Former child actress Drew Barrymore gave directing a shot with 2009's "Whip It." She opened up about her directing style in an interview with The Scorecard Review. "I'm more performance-oriented. I work next to the camera. I don't use a monitor. I think that whole video-village with a bunch of producer-hens sitting around is total crap," she said. "I would not allow it on my set. I love to work with people right next to the camera and keep the camera rolling. I like doing takes where their natural instincts come out. When you cast people, you want them, so you want what they already have to offer. My favorite takes are when you literally go, 'Surprise me!'"

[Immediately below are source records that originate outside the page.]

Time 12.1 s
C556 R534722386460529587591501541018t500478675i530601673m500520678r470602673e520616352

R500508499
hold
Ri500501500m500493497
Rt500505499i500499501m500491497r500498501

Kristen Stewart dipped her feet into the directing pool with 2017's "Come Swim," which she also wrote. The short film was shown at the Cannes and Sundance film festivals. She is now working on a feature-length film: The "Twilight" franchise and "Snow White and the Huntsman" actress is adapting Lidia Yuknavitch's 2011 memoir "The Chronology of Water."
"What is directing but multitasking?" Julie Delpy — the "Before Sunrise" trilogy star who's been directing since 2002 — joked during an interview with The Guardian in 2018. "That's all it is. It's basically multitasking. Women were meant to be directors. We were bred to be directors."
In the '90s, Jada Pinkett Smith directed a few video shorts. It took nearly 10 years for her to direct a feature film — 2008's "The Human Contract" starring Paz Vega and Idris Elba. The movie, which she also wrote, was a family affair, as her husband, Will Smith, was the film's executive producer.
Courteney Cox transitioned from television star to television director then movie director with 2014's "Just Before I Go" starring Seann William Scott. While she's not directed since, she's eager to do it again if the right project comes along. "I'm ready to do it. I read a lot of things that just don't speak to me. You know that you're going to invest so much of your time on a movie when you direct it that it's something that just really has to jump out at you and pull at your heart, and nothing has," she told Collider. "I'm anxious to find something, though, because I can't wait to do it again."
"The Sisterhood of the Traveling Pants" actress Amber Tamblyn didn't plan to helm "Paint It Black," the only movie she's directed so far, in 2016. In an interview with Popsugar, she explained that she got the rights to adapt the book and shopped it around, trying to find the right director for the project. "So many directors I spoke to had very different visions of the film than what I wanted … the more I realized that my version was very much my version," she said, adding that a director confronted her about it. "She said to me, 'You need to direct this. You really need to stop making excuses, and you need to direct it.'"
Comedian Whitney Cummings got behind the camera for 2017's "The Female Brain," which she also wrote and starred in. She told The Hollywood Reporter that her most challenging day on set was a unique one — "the day I learned that rain machines have two speeds: off and tsunami. They don't tell you this! Nobody tells you this. Maybe they do in film school, I don't know. Actors are in full hair and makeup, extras, camera equipment, turn it on, torrential rainfall all over everybody. And I'm like, 'Hey, can you turn it down? Like make it…' and they're like, 'There's no such thing as turn it down in a rain machine.' So I had to cut the scene."